The break-up has scattered stars
These "alien" stars could at times be close to our Sun, they say.
The interlopers were spotted on a new survey of the entire sky.
This allowed them to remove obscuring foreground objects and get a good look at what lies around our Milky Way.
Torn apart and devoured
Using data from the Two-Micron All Sky Survey (2Mass) - a study of the sky in infrared light - astronomers are showing that our Milky Way is devouring one of its neighbours.
The analysis is the first to map the full extent of the nearby Sagittarius galaxy, showing how this galaxy, which is 10,000 times smaller in mass than our own, is being stretched out - torn apart and devoured by our Milky Way.
"It's clear who's the bully in the interaction," says Steven Majewski, professor of astronomy at the University of Virginia, US.

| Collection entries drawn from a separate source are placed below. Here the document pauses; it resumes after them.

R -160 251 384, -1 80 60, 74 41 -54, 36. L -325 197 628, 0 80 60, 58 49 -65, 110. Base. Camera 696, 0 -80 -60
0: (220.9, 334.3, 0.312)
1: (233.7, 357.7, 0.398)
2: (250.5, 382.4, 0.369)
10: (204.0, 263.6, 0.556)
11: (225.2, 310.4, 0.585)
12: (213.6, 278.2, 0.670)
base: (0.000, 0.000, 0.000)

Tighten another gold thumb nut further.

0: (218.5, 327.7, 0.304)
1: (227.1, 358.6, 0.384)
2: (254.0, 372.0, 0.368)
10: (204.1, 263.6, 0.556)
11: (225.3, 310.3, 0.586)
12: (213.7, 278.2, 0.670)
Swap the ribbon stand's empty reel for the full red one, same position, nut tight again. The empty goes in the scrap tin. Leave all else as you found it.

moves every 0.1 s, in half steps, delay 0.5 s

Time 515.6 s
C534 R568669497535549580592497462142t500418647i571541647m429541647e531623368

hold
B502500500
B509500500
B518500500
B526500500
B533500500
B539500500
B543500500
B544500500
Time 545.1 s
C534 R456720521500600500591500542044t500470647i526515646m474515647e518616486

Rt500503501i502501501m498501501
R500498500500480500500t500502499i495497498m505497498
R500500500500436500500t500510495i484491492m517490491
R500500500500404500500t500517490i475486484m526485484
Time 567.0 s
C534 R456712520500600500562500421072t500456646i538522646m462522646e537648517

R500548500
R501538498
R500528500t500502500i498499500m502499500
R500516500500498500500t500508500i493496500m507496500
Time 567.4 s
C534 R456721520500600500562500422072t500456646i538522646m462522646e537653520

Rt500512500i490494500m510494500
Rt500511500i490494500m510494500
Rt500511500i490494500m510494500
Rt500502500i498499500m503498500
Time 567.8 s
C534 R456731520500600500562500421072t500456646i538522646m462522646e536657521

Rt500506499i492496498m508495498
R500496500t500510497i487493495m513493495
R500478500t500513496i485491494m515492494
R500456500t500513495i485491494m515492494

"If people had infrared-sensitive eyes, the entrails of Sagittarius would be a prominent fixture sweeping across our sky."

Sagittarius has been smeared across space
The cosmic violence cannot be seen easily because of the stars, gas and dust that are in the way.

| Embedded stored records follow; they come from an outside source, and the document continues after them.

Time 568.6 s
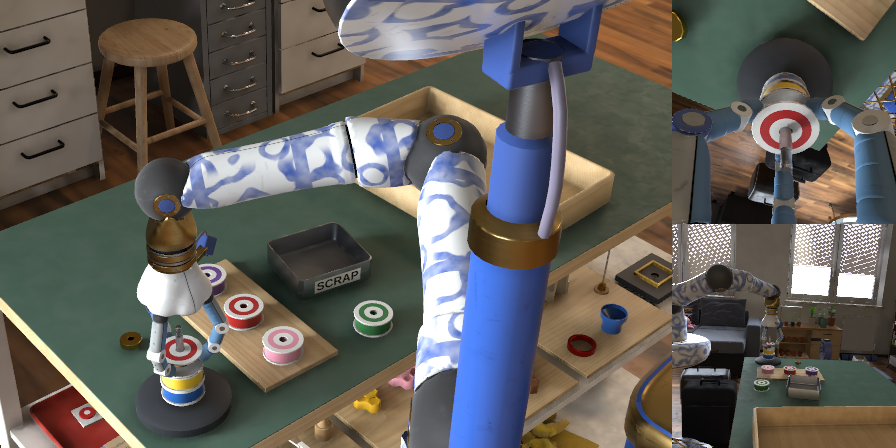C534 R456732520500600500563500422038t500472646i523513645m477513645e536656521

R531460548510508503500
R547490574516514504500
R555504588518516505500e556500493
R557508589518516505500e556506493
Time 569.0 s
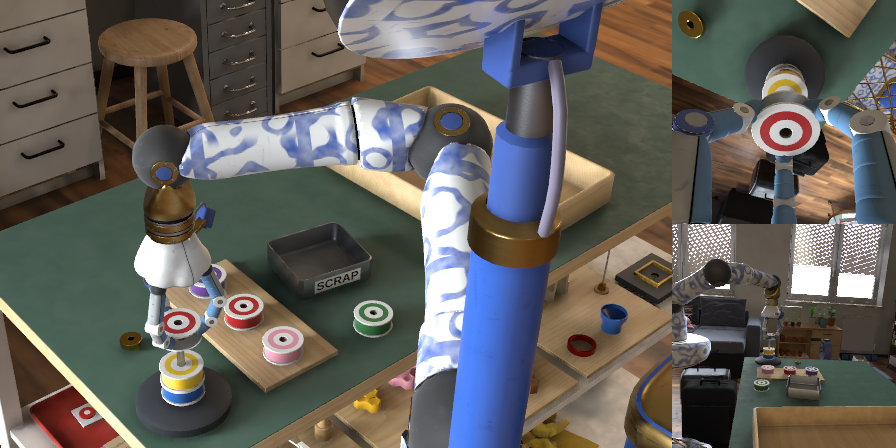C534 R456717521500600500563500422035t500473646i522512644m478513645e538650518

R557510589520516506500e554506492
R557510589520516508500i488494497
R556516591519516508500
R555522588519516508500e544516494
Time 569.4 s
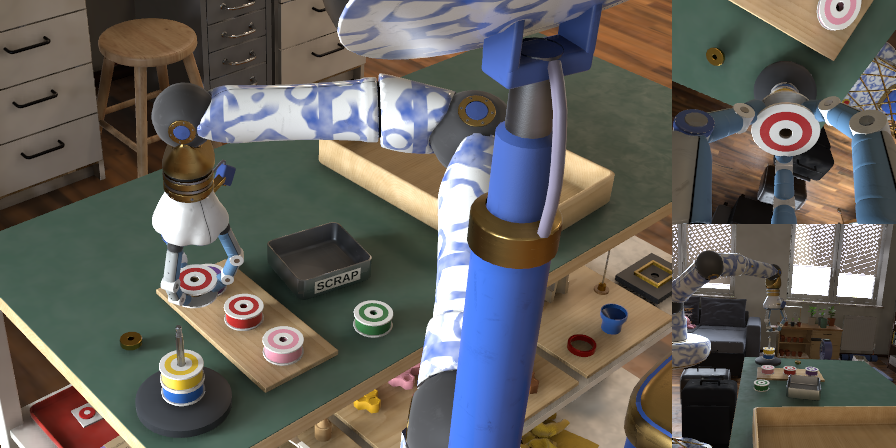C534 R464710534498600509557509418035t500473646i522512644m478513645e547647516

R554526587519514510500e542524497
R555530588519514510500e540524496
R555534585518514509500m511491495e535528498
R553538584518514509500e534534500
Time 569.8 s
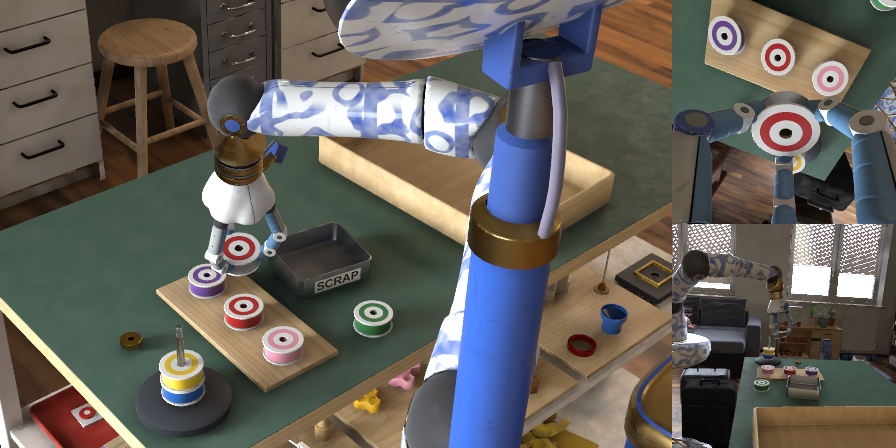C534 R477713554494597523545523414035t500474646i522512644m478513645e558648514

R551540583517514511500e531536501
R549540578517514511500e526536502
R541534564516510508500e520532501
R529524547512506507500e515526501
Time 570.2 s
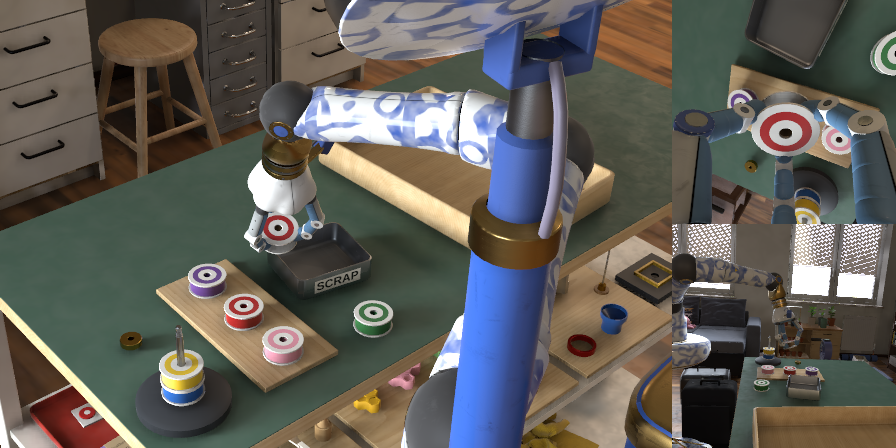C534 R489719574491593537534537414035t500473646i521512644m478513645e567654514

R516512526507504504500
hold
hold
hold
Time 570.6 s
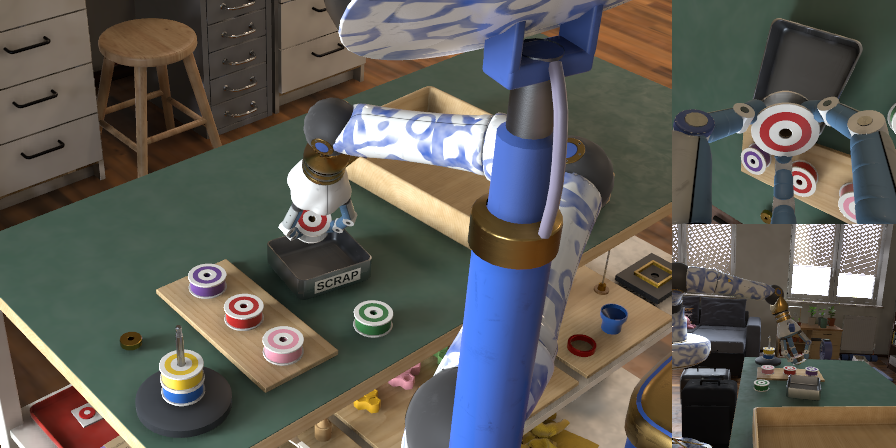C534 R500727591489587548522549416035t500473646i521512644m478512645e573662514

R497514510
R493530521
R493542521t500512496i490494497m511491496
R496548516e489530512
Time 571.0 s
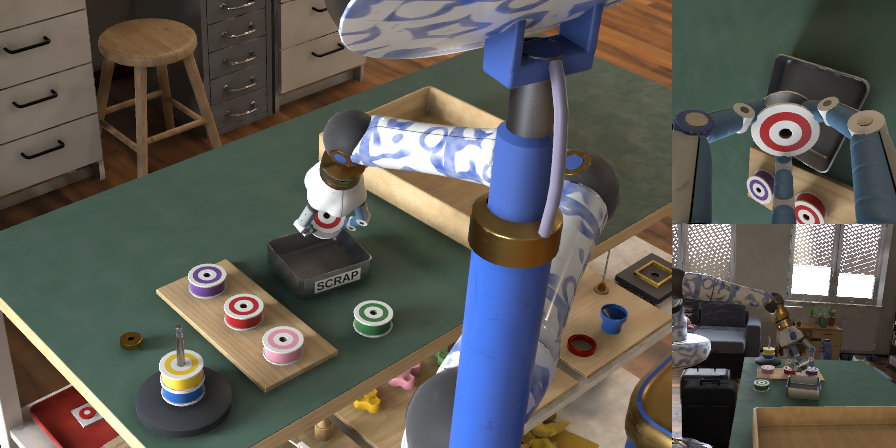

To get a better view, astronomers used the 2Mass infrared maps and digitally removed millions of foreground stars to leave a type of star called an M giant.
These large, infrared-bright stars act as tracers because they are populous in the Sagittarius galaxy but uncommon in the outer Milky Way.
"We sifted several thousand interesting stars from a catalogue of half a billion," says professor Michael Skrutskie, also of the University of Virginia.
"By tuning our maps of the sky to the right kind of star, the Sagittarius system jumped into view."
Majewski adds: "This first full-sky map of Sagittarius shows its extensive interaction with the Milky Way."
The new image shows that stars and star clusters now in the outer parts of our Milky Way have been ripped from Sagittarius by our Milky Way's gravity.